The government’s strategy to develop the country’s eco-tourism sector has not provided comprehensive guidance for eco-tourism, according to a World Bank report.

The report called “Enabling Ecotourism Development in Cambodia” states that there is no specific policy in place for developing eco-tourism in protected areas (PAs).

In addition, overlap and inconsistency among the three key and relevant laws (PA Law, Land Law and Concessions Law) is inefficient and cumbersome for potential investors and likely to act as a deterrent.

“Most importantly, the current policies do not create incentives for private sector investments in ecotourism,” the report said. “The process for developing tourism products within PAs is unclear to most of the private sector.”

The report shows that Cambodia’s tourism competitiveness is lower than its regional neighbours due in part to its relatively weak business environment.

The World Economic Forum’s Tourism and Travel Competitive Index for 2018 ranked Cambodia 98th out of 140 countries, stating that Cambodia scored worse on indicators relating to ease of doing business. This report put Cambodia 144th out of 190 countries this year.

Private tourism sector operators have noted that it is difficult, time-consuming and expensive for private companies to start a business.

Eco-tourism development in Cambodia is primarily led by donor agencies, civilians and the private sector. This can create distance between government agencies and local communities, making monitoring and regulatory enforcement difficult.

“Reliance on external support and funding can also lead to ecotourism projects being abandoned or converted into mass tourism sites when funding ends,” the World Bank said.

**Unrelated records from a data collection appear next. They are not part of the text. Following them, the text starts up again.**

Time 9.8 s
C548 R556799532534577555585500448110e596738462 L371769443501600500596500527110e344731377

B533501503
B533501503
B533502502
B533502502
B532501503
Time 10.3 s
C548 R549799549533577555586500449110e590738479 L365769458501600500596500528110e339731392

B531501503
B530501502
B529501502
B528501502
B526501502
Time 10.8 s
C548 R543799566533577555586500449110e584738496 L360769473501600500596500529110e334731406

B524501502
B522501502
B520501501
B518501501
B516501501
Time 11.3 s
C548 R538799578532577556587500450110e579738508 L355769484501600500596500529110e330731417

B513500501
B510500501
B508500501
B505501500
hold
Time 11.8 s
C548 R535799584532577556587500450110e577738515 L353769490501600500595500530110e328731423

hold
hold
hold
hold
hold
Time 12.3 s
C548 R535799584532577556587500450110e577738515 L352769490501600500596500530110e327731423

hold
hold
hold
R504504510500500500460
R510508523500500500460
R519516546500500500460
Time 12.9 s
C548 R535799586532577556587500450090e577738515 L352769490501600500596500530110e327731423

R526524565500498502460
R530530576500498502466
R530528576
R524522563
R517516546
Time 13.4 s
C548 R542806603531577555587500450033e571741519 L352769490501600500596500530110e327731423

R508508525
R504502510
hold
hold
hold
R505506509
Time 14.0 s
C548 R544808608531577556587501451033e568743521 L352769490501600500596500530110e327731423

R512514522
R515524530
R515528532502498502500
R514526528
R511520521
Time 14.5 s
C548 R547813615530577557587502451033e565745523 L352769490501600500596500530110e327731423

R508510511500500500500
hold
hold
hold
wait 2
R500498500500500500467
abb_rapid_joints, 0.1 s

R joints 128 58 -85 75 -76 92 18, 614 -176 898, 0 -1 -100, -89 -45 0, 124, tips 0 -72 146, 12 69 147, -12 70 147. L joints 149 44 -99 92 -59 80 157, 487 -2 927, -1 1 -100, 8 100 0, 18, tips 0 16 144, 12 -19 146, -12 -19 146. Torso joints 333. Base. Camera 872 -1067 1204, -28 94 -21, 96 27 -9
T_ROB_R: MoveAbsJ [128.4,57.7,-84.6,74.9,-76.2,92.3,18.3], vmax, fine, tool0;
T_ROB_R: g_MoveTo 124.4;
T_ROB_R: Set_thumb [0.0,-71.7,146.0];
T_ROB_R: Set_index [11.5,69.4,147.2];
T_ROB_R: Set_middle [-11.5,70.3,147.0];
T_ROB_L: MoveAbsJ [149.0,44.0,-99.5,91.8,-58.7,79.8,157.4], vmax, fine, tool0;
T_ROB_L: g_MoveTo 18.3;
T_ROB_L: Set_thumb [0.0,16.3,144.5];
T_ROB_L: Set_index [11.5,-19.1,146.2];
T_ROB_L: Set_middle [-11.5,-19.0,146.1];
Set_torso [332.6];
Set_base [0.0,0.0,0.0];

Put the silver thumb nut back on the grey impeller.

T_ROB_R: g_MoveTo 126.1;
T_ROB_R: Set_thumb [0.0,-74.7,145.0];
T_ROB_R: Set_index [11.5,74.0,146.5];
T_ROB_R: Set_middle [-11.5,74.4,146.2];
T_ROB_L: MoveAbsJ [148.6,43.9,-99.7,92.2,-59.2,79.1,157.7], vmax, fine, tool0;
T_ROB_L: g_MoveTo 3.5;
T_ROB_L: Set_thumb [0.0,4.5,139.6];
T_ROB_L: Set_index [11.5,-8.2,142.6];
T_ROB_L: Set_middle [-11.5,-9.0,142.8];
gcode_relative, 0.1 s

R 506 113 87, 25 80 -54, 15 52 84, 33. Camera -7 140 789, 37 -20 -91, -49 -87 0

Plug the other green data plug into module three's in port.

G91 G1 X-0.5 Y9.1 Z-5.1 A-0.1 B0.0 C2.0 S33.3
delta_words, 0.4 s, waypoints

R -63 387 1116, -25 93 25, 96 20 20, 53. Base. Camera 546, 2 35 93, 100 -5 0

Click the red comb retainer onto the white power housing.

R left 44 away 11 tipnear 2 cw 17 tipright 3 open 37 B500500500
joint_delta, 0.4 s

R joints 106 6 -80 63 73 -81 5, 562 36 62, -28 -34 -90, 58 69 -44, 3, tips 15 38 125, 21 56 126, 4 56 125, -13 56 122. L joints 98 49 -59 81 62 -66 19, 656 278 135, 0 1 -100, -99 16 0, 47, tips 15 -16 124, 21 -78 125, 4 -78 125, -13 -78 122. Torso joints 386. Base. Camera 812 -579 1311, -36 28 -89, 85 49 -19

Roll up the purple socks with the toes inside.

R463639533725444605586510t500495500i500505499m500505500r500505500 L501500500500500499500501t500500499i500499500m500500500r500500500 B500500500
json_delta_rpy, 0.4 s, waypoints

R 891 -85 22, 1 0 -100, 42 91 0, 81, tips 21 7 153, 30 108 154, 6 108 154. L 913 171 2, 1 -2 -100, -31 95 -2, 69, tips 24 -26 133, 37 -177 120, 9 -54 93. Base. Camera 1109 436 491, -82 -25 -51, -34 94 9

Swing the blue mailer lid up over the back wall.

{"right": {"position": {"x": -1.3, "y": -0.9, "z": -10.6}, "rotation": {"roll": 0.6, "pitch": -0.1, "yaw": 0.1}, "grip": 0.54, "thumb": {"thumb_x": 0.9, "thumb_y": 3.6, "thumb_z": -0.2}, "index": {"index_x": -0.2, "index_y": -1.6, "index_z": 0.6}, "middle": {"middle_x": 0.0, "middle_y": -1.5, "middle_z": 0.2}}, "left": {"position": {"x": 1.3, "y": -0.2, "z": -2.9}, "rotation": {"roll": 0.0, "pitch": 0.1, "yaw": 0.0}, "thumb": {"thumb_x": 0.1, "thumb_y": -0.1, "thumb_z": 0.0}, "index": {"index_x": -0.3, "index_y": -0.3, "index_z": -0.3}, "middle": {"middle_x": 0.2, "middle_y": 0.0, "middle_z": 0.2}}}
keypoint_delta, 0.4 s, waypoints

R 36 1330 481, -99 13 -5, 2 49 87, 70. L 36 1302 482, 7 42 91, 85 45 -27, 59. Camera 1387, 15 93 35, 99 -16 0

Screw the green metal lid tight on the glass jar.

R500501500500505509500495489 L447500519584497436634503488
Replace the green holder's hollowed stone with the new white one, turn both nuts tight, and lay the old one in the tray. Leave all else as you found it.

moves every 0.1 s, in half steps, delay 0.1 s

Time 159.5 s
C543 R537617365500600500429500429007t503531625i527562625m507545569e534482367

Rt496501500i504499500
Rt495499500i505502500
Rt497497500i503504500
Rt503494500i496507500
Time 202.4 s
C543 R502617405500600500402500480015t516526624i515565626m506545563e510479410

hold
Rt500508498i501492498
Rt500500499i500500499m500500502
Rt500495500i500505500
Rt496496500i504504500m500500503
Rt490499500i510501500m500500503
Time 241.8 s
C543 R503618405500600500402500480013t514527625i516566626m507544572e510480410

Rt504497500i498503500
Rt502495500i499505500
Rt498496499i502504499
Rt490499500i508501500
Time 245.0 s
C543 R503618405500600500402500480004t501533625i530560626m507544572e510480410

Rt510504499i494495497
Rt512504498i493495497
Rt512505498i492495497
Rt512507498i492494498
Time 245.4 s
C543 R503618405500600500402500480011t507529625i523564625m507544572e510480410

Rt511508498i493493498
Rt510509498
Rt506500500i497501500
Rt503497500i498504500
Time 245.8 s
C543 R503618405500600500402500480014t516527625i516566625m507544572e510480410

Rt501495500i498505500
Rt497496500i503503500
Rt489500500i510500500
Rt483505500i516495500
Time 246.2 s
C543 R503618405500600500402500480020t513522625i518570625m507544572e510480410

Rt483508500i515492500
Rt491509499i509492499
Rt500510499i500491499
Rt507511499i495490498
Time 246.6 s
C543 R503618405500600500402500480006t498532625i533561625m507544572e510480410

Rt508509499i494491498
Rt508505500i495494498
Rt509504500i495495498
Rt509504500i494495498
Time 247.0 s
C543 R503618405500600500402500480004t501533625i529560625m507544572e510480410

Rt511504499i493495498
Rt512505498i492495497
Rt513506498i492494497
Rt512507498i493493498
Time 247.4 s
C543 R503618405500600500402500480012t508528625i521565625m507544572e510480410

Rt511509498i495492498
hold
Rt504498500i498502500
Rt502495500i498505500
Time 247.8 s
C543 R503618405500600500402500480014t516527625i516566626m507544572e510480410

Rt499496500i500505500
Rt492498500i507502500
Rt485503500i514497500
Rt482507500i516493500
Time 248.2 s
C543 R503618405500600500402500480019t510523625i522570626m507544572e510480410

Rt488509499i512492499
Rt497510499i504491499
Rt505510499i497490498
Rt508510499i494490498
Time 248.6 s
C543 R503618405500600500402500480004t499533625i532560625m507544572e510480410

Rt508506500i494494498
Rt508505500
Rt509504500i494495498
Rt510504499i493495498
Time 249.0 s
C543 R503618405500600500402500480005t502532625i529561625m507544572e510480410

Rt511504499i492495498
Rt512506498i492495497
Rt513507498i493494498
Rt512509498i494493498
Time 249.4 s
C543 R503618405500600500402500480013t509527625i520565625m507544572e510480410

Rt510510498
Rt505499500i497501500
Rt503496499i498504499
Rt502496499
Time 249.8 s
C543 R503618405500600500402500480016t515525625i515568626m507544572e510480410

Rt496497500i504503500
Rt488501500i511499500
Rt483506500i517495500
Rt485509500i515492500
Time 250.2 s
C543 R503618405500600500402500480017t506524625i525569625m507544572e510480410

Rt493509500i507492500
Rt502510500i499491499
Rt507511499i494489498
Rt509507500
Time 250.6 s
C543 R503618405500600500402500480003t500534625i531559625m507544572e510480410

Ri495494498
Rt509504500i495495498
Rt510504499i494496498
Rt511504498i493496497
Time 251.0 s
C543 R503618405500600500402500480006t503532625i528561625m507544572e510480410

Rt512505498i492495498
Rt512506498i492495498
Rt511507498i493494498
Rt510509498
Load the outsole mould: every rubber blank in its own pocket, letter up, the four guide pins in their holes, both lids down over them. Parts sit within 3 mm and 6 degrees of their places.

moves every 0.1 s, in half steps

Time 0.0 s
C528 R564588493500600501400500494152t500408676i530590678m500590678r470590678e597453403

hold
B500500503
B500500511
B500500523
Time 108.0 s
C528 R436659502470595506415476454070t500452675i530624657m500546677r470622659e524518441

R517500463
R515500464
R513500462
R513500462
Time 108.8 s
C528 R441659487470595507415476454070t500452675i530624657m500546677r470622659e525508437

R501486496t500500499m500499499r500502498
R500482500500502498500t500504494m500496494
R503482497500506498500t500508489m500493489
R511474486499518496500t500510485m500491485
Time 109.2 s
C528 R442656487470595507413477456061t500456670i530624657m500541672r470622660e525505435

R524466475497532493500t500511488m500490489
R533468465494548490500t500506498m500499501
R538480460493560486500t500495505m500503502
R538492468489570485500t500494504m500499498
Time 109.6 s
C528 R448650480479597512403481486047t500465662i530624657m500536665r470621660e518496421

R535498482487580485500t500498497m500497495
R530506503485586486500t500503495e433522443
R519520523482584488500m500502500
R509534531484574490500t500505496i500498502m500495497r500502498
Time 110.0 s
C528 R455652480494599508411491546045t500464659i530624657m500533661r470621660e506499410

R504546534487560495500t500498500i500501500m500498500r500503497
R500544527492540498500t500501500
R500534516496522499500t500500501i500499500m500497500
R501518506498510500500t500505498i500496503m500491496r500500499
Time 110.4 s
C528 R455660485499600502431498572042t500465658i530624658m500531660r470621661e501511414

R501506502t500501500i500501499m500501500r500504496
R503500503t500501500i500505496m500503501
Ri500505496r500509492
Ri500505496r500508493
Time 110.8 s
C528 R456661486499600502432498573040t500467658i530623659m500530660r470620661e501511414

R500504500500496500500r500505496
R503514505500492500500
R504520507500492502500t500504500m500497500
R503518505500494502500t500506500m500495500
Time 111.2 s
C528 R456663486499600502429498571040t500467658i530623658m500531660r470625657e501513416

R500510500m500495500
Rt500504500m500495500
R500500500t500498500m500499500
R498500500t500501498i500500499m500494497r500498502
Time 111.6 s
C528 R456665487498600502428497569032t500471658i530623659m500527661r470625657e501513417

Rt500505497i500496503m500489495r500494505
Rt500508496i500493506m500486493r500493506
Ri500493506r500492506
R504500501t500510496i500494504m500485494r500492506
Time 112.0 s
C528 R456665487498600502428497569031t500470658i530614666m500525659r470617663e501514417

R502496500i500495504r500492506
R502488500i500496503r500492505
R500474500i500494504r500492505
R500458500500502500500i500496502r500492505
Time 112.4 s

The report said planning for ecotourism-related infrastructure development must be done with care and consideration for the environment. “Insufficient transport infrastructure and weak services hinder sustainable tourism development because many secondary destinations are unable to attract private investment in quality tourist service infrastructure,” it said.

Lack of market research, inadequate marketing and branding of tourism sites, inadequate protection of ecotourism assets and low quality of ecotourism offerings and services are other challenges, the report said.

Top Sopheak, the ministry spokesman, recognises that there are still limitations in eco-tourism development. However, he says the government is working promote the development. “We are now mainly focusing on eco-tourism. Especially, the minister of tourism is drawing up plans for the development of tourism communities in the country,” he said. “We have set up an inter-ministerial committee to work on eco-tourism development. We have an eco-tourism working group, which is chaired by the minister of economic and finance and we need to have a good cooperation among the ministries so the sector will be developed smoothly.”

Sopheak said that adding to the National Eco-Tourism Policy, the government is preparing a law on eco-tourism that will be a main impetus for its development. “We have limitations to other facilities to support tourism – road connections to tourism sites and, especially, the quality of service,” he said.

Tith Chantha, the Ministry of Tourism’s secretary of state, said COVID-19 hit tourism hard. The Kingdom’s tourism sector will lose $5 billion in revenue in 2020. In recent years, the Cambodia tourism sector has earned about $6 billion a year from domestic and international travel. In 2019, eco-tourism accounted for 16 percent of the total number of tourists. The number doubled between 2014 and 2019, the World Bank said.